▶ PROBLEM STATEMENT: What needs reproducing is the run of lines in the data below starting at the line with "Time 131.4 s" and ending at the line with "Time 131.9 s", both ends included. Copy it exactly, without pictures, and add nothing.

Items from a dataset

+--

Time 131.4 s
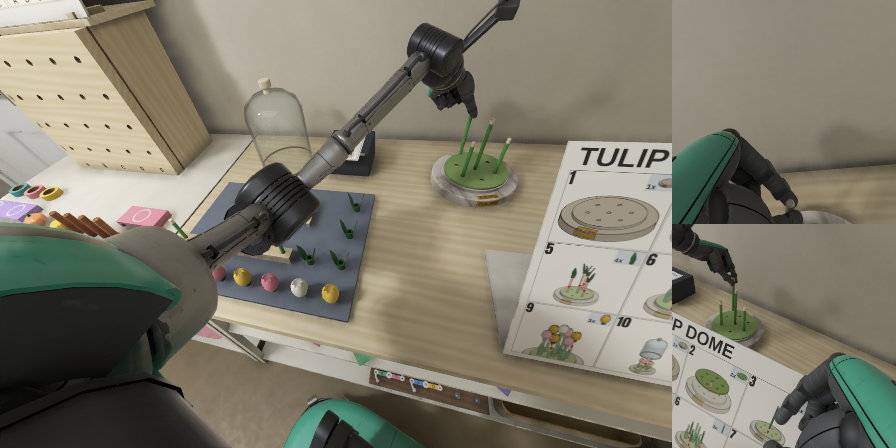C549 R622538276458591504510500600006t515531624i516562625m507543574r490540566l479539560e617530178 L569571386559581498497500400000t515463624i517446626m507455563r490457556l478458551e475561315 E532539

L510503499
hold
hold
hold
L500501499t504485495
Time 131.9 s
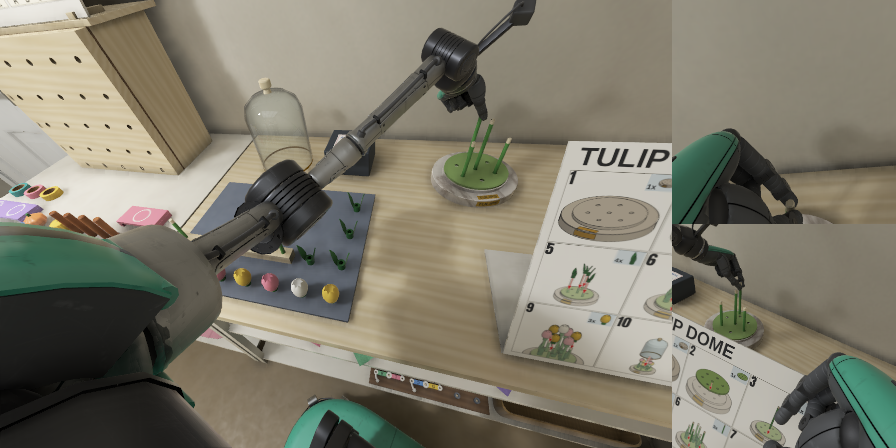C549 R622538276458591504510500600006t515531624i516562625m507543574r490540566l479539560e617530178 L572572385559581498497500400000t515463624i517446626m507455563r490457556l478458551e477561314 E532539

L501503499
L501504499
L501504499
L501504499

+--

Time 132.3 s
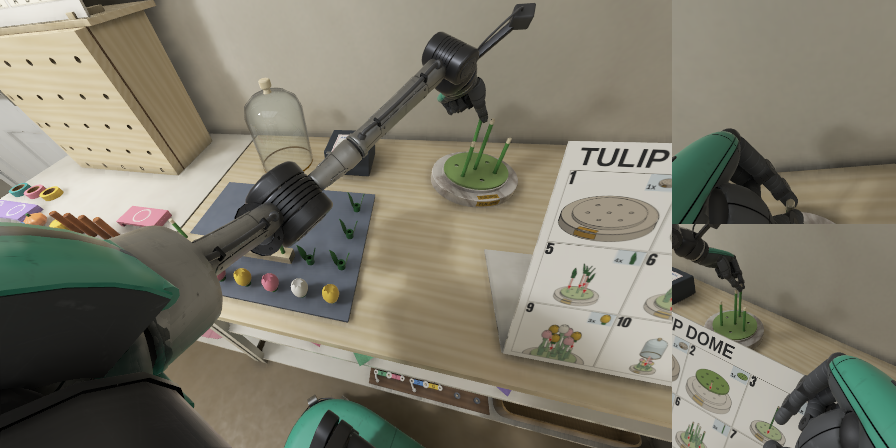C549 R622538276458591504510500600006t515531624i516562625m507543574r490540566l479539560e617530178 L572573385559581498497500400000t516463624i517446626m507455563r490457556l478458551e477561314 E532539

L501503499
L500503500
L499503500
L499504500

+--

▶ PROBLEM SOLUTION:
Time 131.4 s
C549 R622538276458591504510500600006t515531624i516562625m507543574r490540566l479539560e617530178 L569571386559581498497500400000t515463624i517446626m507455563r490457556l478458551e475561315 E532539

L510503499
hold
hold
hold
L500501499t504485495
Time 131.9 s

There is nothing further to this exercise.